Entre el picorcillo de lo blasfemo -estaba quitándole un a novia a Cristo- la curiosidad que sentía por la persona y el carácter contradictorio y angustiado de ésta, viví unos meses en vilo y, por supuesto, me suspendieron en las oposiciones, lo que en aquel momento agradecí porque me permitía dedicarme en cuerpo y alma a mi amada, a la que había iniciado en las maravillas del amor, yo que no sabía nada de él, porque nunca había tenido una relación duradera con nadie; ligues más o menos prolongados, de un día a varias semanas, muchos; estables como aquel, que traspasaba el tiempo que iba de una vacación a otra, ninguno y me sentía poseído de mi importancia. Añádasele que estaba llevando de la mano a una mujer que podía ser mi madre y que me miraba con la atenta devoción con que imaginaba que debía contemplar a su divino esposo. De forma que yo, tipo medianejo sin remedio, tan apagado que cuando me ponía un traje todo el mundo me preguntaba si iba de boda pero nadie si era el novio, yo, digo, me sentía como Febo Apolo deslumbrando a Esmeralda, con la diferencia de que mi Esmeralda no solamente jamás holló el suelo con el pie desnudo ni bailó en la calle sino que se persignaba cuando pasábamos ante una iglesia, como pidiendo perdón por haber perdido conmigo la virginal condición que la gacía valiosa a los ojos de aquella.

Para mí fue una relación muy importante que se consolidó con grandes incomodidades en los escasos momentos en que conseguíamos escondernos en mi cuarto, viéndonos obligados a hablar en susurros, apenas movernos, tener cuidado de no arrastrar una silla pues en aquel piso de interminable pasillo que actuaba como amplificador, todo se oía y Teresa era de las que gritan al follar con lo que aquello era un continuo sufrimiento que sólo se rompió un día en que no habiéndo llegado a tiempo de taparle la boca, la mayonesa se revolvió y, esa misma noche, después de cenar, la patrona me llevó a la cocina, me dijo que aquello no podía tolerarse, que su casa era una casa seria, que no era una casa de citas, que los otros huéspedes se habían quejado y que, en definitiva, me daba una semana para buscarme otro sitio y que, en el ínterin, aquella... señora (dijo señooooora) no podía volver a visitarme. Fue entonces cuando Teresa decidió alquilar un pisito no lejos de allí con unos ahorros de que disponía, trasfirió los cuidados de la anciana a una sustituta, se despidió de su comunidad y nos instalamos a compartir nuestros destinos, nuestras penas y nuestras alegrías por lo que aquello durara.

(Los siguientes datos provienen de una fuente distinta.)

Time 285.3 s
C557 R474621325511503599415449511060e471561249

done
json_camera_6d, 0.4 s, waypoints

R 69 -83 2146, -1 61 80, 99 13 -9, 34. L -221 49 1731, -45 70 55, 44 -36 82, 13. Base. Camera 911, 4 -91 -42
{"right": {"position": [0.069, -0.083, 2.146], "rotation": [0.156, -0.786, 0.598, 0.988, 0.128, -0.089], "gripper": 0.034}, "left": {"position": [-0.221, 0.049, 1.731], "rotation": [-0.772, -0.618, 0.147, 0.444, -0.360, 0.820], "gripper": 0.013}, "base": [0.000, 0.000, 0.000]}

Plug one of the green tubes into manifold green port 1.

Teresa quería que firmara las oposiciones a la Escuela Diplomática porque ella, que era de buena familia, aunque nunca me precisó gran cosa sobre aquel aspecto ni sobre ninguno de su vida, tenía un primo que las había sacado, estaba de secretario o de canciller o no sabía de qué en nuestra embajada en Lisboa y había que ver qué bien vivía, que ella pudo verlo en cierta ocasión en que fue a visitarlo y anduvo paseando por la playa de Cascais. Yo la verdad no le hacía mucho caso porque siempre he congeniado más con la modesta, segura, fiel administración local que tiene menos brillo que el cuerpo diplomático pero es sentimentalmente más cercana. Todo lo más que estaba dispuesto a considerar era cambiar el cuerpo de técnicos de administración local por el de técnicos de la administración central. Tenía algunos amigos que pertenecían al segundo que parecía renacentista por lo polivalente, muchos de cuyos miembros se tienen por príncipes florentinos, en una obvia desmesura de la función y no concebía que se le pudieran hacer reparos. Quizá tomara, sí, aquella decisión. Pero entonces tenía veinticuatro años, cuando me hablaban del futuro me sonaba a la tierra de nunca jamás. Lo que más me interesaba, siguiendo natural inclinación de la edad, era estudiar el cuerpo desnudo de Teresa, verla desplazarse por el pisito, como a la dérobée, tratando de ocultarse y de lucirse al mismo tiempo en una ambivalencia permanente que la asaltaba con frecuencia. De hecho yo había empezado a dibujarla en papel, al carboncillo, en distintas posturas, le pedía que posara para mí, hacía bocetos, me encantaba verla. A veces pegaba un salto, se acurrucaba junto a mí y con tono de cría, de cría de casi cuarenta años, me preguntaba si no veía yo qué terrible decisión había tomado, cómo Dios no la perdonaría después de haberlo abandonado, como no la perdonaría su padre (su madre había fallecido unos años antes), que de sobre lo sabía ella, razón por la cual no le había dicho nada salvo que estaba retirada porque tenía una crisis de vocación y que fuera mejor que no la localizara, que ya lo haría ella cuando quisiera. Como ya no podía perdonarse a sí misma y tenía que despreciarse y se retorcía las manos con desesperación y yo bebía los gruesos lagrimones que le manaban de unos ojos grandes y oscuros que no conocían el rimmel ni les hacía falta porque siempre miraban desde algún tipo de fiebre y no todas sanas y acabábamos enredados en el suelo, sacándonos el alma a mordiscos.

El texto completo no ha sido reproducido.